さあ「ロングシートの旅」も終わりだ。6両編成の701系に感謝しながら(なんで?)乗り込んだ。あとは新青森に降り立つだけだ。
車窓からは岩木山の荘厳な姿が見えてきた。さらに車窓をこれから花をつけるであろう、本格的な春を待つリンゴ畑の木々が次々と流れる。しばしついにみちのくの旅が終わりに近づいてきたという感慨に耽る。
列車は3代目大釈迦トンネルをくぐりぬけ狭隘な谷筋を縫うように走り、ついに青森平野にたどりついた。
秋田からの所要時間は3時間18分だった。近代的な新青森駅に降り立ち、ライ・クーダーの「Across the Borderline」を聴きながら、2階のコンコースから終点青森を目指す701系を見送った。
ということで「日本海“半”縦断ロングシートの旅」めでたく完全制覇である。「ロングシート」の総乗車時間は2日間で約5時間だったが、いざ乗ってしまえばなんてことはない。ただひたすらがら空きの通勤電車に乗っているようなものだった。何と言ってもトイレがついているので東海道線の「トイレなしロングシート区間延々満員」のような地獄もないことが何よりありがたい。

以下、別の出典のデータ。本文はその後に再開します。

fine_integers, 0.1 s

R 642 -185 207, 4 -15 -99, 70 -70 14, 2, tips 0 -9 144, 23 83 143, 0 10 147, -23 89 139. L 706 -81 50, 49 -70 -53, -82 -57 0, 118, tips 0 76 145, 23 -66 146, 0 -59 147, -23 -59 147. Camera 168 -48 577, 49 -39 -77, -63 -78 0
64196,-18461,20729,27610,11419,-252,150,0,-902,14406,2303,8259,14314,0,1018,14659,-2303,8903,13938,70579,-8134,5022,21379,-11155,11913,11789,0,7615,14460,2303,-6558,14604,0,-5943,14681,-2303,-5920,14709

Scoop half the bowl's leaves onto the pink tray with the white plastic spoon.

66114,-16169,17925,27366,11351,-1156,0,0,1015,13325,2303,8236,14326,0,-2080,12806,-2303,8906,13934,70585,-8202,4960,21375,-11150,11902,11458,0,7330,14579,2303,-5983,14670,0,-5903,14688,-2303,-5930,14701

その点では701系は決して「絶対乗りたくない」電車ではないと断言したい。繰り返すが「感想には個人差があります」。
ということで、このあとはおまけで北海道新幹線で新函館北斗へと足を延ばすことにした。やっぱり転換クロスシートで優雅に汽車旅を楽しみたいですから。あ、言っていることが矛盾している?

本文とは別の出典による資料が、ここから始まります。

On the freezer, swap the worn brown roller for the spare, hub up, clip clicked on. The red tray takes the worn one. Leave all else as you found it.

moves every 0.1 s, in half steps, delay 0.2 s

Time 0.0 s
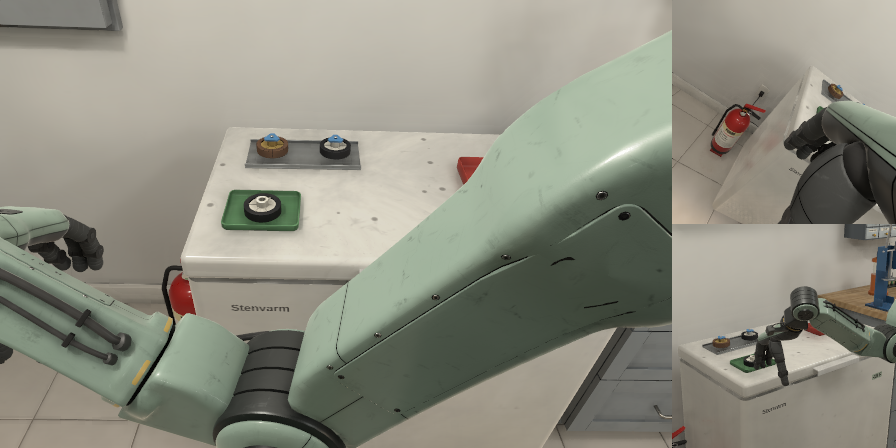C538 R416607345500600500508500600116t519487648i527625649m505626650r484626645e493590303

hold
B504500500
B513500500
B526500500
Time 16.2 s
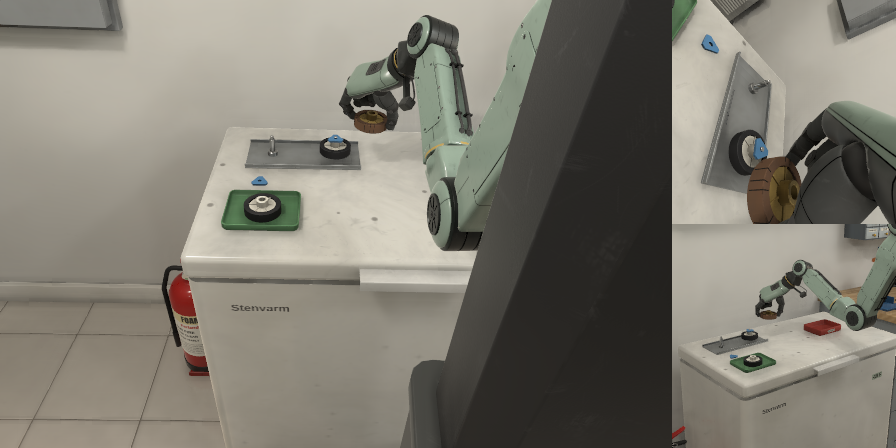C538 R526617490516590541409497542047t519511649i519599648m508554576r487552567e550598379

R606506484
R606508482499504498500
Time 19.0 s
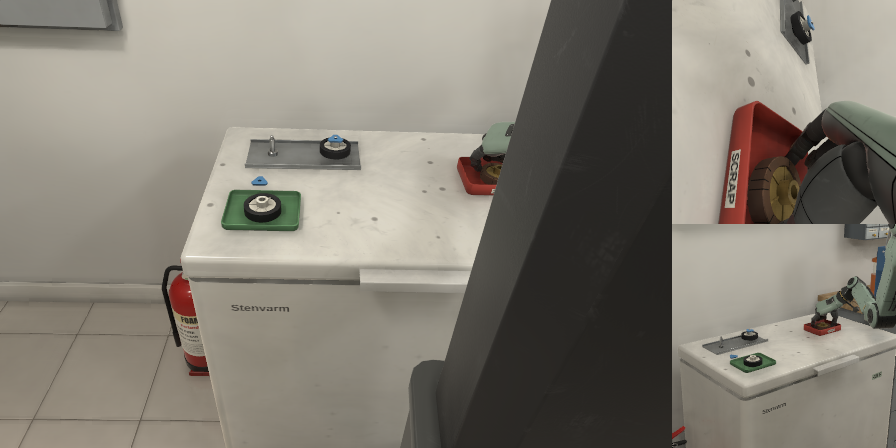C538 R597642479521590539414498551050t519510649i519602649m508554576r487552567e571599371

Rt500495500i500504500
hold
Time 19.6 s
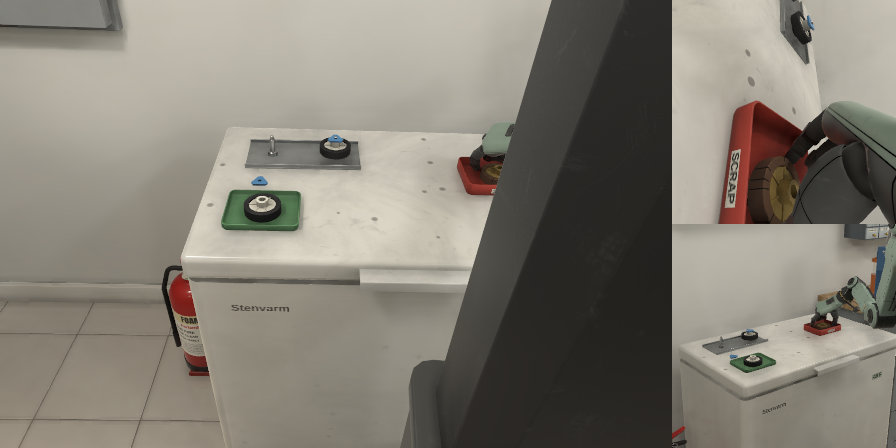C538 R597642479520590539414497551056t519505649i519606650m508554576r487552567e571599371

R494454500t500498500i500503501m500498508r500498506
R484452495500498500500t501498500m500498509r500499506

なお余談であるが、3時間以上車内での食事を控えていたのでこのあと新青森で手に入れた「奥入瀬ビール インディアンペールエール」と青森県特産の山崎ポークを使った「山崎ポークカツサンド」を車内でいただいた。やはりロングシートの旅は「連続3時間が限度」であるということも付け加えてこの記事を終える。